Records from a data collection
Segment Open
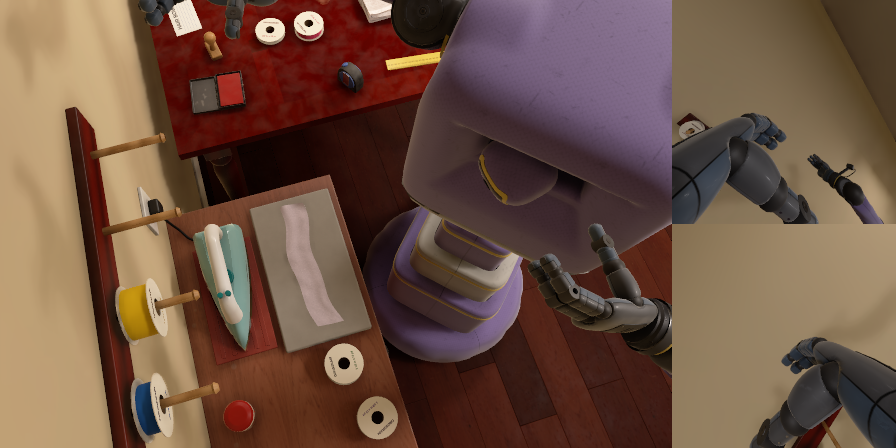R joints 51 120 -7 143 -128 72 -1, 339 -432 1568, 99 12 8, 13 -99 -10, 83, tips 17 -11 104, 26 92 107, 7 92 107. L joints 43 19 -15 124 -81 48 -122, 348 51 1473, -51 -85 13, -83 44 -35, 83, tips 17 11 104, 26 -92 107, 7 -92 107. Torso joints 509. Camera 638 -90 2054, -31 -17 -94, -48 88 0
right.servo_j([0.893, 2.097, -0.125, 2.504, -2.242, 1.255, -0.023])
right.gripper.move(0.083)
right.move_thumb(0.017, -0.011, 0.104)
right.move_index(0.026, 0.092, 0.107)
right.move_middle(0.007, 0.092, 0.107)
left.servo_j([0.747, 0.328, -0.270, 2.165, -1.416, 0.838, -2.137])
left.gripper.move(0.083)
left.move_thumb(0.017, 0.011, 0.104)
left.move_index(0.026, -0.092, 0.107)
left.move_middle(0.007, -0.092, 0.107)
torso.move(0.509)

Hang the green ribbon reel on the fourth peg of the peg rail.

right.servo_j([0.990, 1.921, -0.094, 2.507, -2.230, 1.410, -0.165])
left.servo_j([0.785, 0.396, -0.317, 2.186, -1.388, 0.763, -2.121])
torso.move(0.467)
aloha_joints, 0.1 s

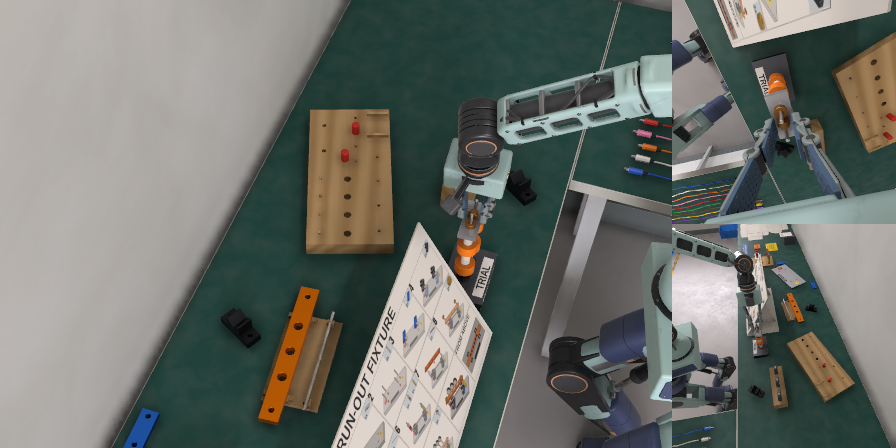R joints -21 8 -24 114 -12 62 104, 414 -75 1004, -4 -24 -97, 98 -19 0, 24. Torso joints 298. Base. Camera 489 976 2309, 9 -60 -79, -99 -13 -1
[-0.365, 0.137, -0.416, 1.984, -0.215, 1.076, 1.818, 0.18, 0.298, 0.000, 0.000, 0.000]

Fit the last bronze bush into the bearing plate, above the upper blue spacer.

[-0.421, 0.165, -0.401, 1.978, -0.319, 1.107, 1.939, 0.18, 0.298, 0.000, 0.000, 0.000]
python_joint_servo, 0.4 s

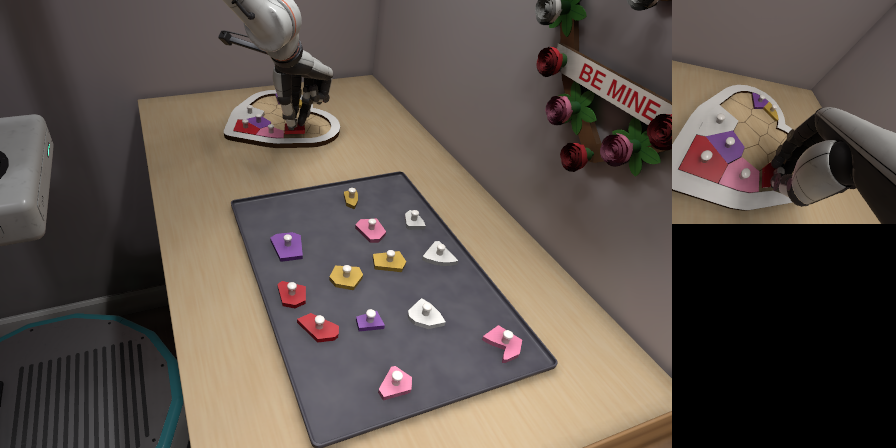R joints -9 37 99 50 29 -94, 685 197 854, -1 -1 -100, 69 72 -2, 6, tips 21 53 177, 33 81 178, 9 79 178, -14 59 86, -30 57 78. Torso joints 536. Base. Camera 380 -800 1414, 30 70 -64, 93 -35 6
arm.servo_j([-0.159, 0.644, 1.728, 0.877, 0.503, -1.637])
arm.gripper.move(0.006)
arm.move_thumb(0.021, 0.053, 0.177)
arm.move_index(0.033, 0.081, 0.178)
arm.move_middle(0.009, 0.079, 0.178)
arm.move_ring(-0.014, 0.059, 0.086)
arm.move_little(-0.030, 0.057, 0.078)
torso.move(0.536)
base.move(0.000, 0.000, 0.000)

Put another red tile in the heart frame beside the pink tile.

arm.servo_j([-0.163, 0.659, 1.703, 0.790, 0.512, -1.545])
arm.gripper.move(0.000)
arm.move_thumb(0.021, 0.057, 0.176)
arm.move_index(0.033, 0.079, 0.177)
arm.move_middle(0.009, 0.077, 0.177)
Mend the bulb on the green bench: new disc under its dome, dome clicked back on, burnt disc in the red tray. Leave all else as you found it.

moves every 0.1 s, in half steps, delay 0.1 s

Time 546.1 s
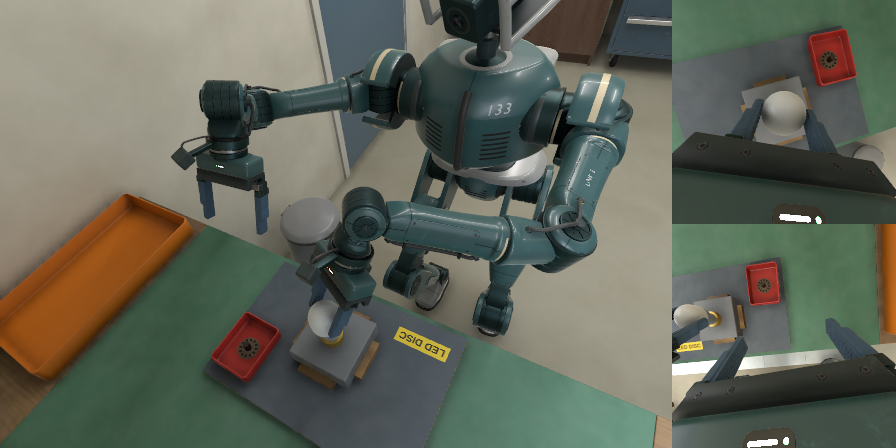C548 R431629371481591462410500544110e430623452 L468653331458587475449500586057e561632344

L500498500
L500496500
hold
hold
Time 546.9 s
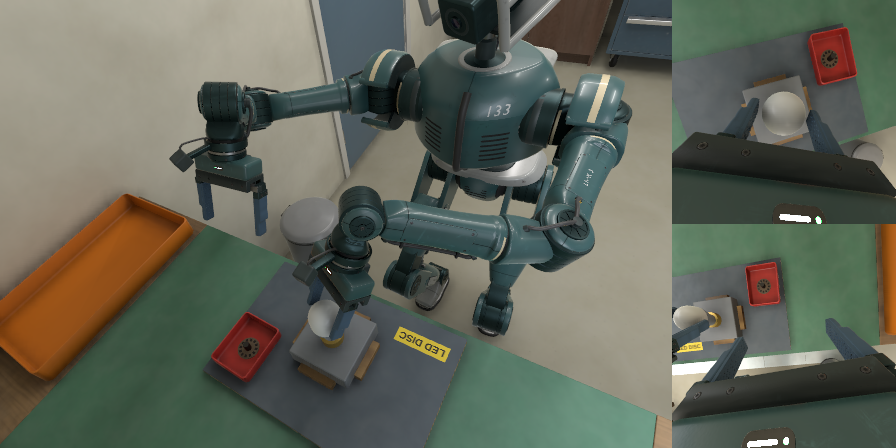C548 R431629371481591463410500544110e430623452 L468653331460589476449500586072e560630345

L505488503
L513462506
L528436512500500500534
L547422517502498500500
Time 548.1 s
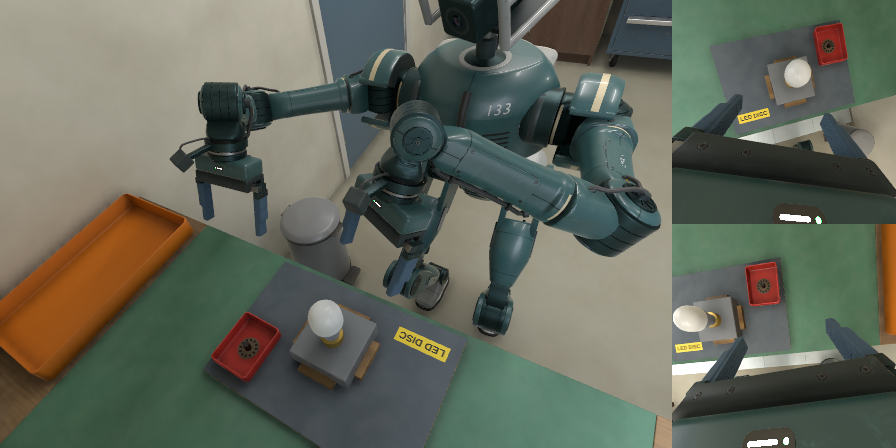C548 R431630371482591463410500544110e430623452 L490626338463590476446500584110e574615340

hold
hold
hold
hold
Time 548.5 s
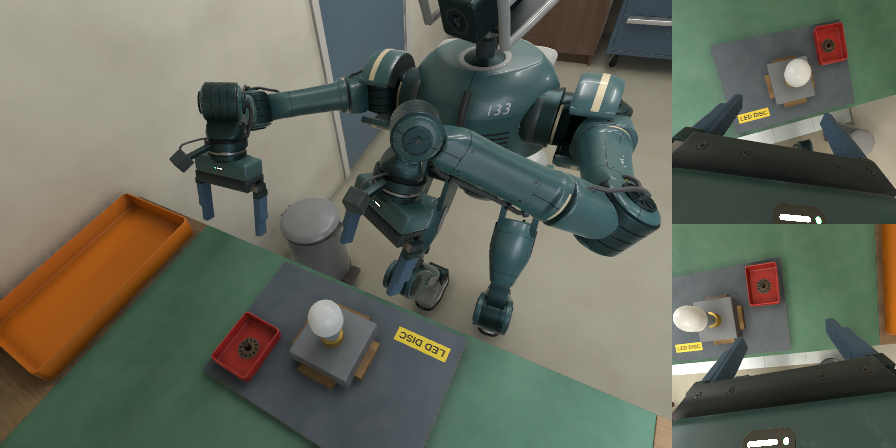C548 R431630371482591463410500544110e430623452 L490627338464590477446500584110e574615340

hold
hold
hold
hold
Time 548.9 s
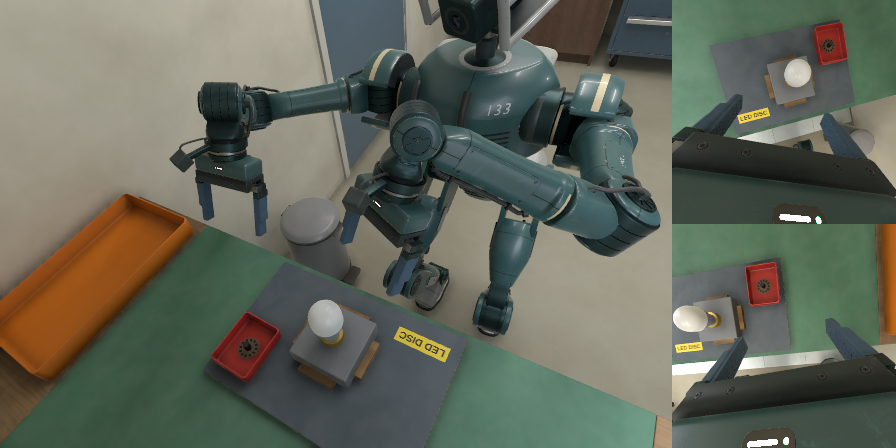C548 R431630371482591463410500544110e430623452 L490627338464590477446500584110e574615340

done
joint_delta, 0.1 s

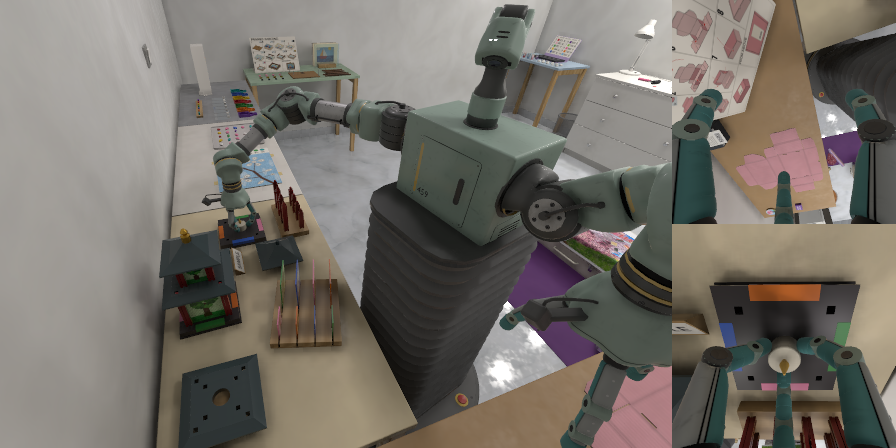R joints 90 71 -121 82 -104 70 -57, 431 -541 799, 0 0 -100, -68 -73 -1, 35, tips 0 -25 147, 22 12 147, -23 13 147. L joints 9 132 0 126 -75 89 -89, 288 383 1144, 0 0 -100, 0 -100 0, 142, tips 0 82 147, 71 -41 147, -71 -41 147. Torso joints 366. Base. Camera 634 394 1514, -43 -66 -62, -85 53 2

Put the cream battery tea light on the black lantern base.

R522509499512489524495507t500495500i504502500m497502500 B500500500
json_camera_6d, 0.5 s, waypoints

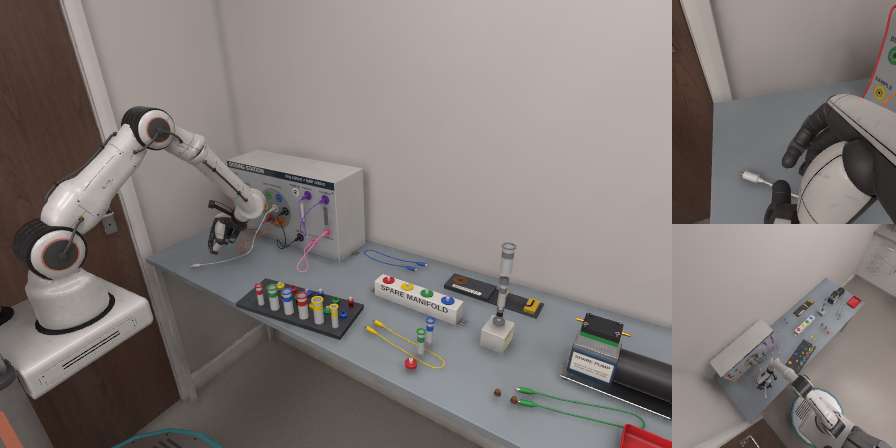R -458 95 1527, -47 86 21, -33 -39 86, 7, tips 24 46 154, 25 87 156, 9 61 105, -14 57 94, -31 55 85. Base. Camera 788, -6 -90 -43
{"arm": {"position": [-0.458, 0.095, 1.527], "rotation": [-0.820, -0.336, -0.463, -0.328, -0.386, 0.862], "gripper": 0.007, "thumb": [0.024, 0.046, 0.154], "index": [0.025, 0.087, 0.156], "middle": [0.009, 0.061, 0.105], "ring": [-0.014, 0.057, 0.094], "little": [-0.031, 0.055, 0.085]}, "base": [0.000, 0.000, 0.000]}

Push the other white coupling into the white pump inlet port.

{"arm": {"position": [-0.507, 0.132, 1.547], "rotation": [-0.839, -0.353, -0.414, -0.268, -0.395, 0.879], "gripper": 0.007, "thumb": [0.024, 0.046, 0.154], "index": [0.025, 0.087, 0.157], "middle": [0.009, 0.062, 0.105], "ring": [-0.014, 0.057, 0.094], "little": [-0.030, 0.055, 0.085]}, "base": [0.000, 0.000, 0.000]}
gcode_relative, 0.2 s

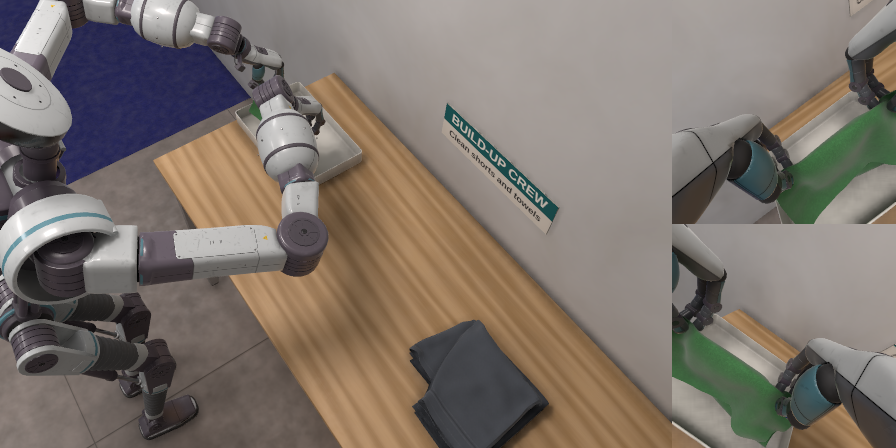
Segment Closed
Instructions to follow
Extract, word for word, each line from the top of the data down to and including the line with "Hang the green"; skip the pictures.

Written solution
R joints 51 120 -7 143 -128 72 -1, 339 -432 1568, 99 12 8, 13 -99 -10, 83, tips 17 -11 104, 26 92 107, 7 92 107. L joints 43 19 -15 124 -81 48 -122, 348 51 1473, -51 -85 13, -83 44 -35, 83, tips 17 11 104, 26 -92 107, 7 -92 107. Torso joints 509. Camera 638 -90 2054, -31 -17 -94, -48 88 0
right.servo_j([0.893, 2.097, -0.125, 2.504, -2.242, 1.255, -0.023])
right.gripper.move(0.083)
right.move_thumb(0.017, -0.011, 0.104)
right.move_index(0.026, 0.092, 0.107)
right.move_middle(0.007, 0.092, 0.107)
left.servo_j([0.747, 0.328, -0.270, 2.165, -1.416, 0.838, -2.137])
left.gripper.move(0.083)
left.move_thumb(0.017, 0.011, 0.104)
left.move_index(0.026, -0.092, 0.107)
left.move_middle(0.007, -0.092, 0.107)
torso.move(0.509)

Hang the green ribbon reel on the fourth peg of the peg rail.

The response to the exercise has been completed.